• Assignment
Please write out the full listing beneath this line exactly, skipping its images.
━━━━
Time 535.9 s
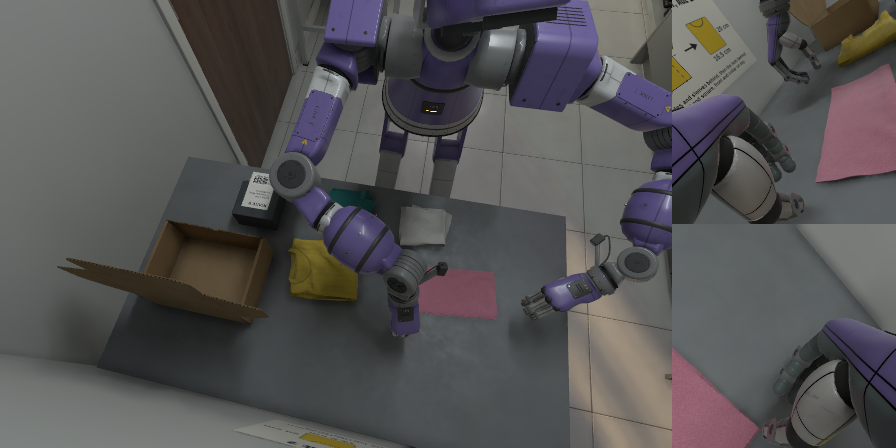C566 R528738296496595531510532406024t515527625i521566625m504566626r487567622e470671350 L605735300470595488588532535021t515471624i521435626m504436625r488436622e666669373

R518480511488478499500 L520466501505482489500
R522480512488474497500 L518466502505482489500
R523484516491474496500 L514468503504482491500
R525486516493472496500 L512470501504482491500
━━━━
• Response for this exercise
Time 535.9 s
C566 R528738296496595531510532406024t515527625i521566625m504566626r487567622e470671350 L605735300470595488588532535021t515471624i521435626m504436625r488436622e666669373

R518480511488478499500 L520466501505482489500
R522480512488474497500 L518466502505482489500
R523484516491474496500 L514468503504482491500
R525486516493472496500 L512470501504482491500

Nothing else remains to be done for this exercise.